Chapter 3: Encoding Information¶
“Hello world” program in Brainfuck
TL;DR: There is no such thing as pure information. Information is encoded and needs to be decoded and manipulated before use.
Manipulating Information¶
Let’s go back to Paul Otlet and his index cards for a minute. For me, one of the key takeaways of this story is the simple fact that information never just is. Even when we think we are merely making it accessable through catalogs or search engines, information is, as the postmodern philosopher Jacques Derrida would say, always already manipulated.
So we could say that at the heart of information retrieval is manipulating information, i.e. selecting, grouping, filtering, ordering, sorting, ranking. In fact, select
, group
, filter
, order
, sort
and rank
are the most important keywords in the world’s most used database query language, SQL, which we will talk about later.
In programming terms, this manipulation often boils down to basic string operations, like filtering strings on the presence of substrings, grouping or sorting them. And while manipulating strings might seem easy, things can get complicated really easily.
Sorting strings¶
Let’s look at the example of sorting strings. Suppose our task is presenting an alphabetized list of contact persons.
Of course, in Python you can just do this:
contacts = ["Doe, John", "Poppins, Mary", "Doe, Jane"]
sorted_contacts = sorted(contacts)
print(sorted_contacts)
['Doe, Jane', 'Doe, John', 'Poppins, Mary']
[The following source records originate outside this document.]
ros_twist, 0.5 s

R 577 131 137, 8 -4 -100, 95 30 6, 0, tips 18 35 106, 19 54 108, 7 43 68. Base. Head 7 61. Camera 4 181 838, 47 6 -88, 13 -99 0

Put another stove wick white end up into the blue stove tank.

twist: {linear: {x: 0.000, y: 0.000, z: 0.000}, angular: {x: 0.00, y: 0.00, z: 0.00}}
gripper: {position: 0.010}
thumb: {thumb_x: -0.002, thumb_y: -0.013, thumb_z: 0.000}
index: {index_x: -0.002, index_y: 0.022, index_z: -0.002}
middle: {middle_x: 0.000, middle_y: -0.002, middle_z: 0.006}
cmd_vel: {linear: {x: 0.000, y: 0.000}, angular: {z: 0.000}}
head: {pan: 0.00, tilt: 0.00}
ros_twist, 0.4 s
But suppose you are dealing with a programming language where there is no built-in sorting method. (And believe me, there are!) How would you go about sorting a list of strings?
The key to this problem is that in computing there really is no such thing as characters. All characters are represented by some numerical value and various sorting algorithms use these values to implement string sorting.
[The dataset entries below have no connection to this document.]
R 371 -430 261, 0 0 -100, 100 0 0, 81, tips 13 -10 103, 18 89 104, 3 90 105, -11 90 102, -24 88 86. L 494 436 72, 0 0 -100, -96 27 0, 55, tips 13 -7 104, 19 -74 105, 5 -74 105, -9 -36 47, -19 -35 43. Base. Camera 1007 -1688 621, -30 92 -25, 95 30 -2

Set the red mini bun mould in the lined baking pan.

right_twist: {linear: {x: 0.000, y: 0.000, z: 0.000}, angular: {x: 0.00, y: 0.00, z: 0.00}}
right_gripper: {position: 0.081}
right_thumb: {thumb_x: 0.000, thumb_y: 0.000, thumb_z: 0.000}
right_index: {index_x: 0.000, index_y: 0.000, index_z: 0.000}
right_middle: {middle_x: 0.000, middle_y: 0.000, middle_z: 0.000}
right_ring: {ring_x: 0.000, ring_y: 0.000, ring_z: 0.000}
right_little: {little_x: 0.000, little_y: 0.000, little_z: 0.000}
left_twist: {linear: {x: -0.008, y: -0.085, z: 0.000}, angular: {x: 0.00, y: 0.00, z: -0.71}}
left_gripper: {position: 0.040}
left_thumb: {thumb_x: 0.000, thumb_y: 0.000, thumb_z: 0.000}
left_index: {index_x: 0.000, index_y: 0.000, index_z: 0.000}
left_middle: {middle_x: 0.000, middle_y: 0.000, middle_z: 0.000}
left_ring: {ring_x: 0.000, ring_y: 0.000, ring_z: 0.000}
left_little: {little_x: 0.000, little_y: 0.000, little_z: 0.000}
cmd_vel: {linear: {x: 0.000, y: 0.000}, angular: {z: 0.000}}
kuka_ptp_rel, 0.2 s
This takes us to the issue of encoding, which is at the heart of all things digital.
Encoding¶
Encoding is not an easy concept to wrap your head around. When I first started out programming, I took me quite some time to really grasp it (and when I finally did, I wrote a blog post Text versus bytes about it). So let’s see if we can come to understand it.
Ones and zeros¶
A computer is an electronic device, which really only “understands” on and off. Think of how the light goes on and off when you flip the switch. In a way, a computer is basically a giant collection of light switches.
This is why a computer’s processor can only operate on 0
and 1
, or bits, which can be combined to represent binary numbers, e.g. 100 = 4
. It is these binary numbers that the processor uses as both data and instructions (a.k.a. “machine code”).
It makes sense to group bits into units; otherwise, we would just end up with one long string of ones and zeros and no way to chop it up into meaningful parts. A group of eight binary digits is called a byte, but historically the size of the byte is not strictly defined. In general, though, modern computer architectures work with an 8-bit byte.
Bytes¶
This binary nature of computers means that on a fundamental level all data is just a collection of bytes. Take files, for instance. In essence, there’s no difference between a text file, an image or an executable. So it’s actually a bit (pun not intended) confusing when people talk about the “binary” files, i.e. not human-readable, as opposed to human-readable “text”.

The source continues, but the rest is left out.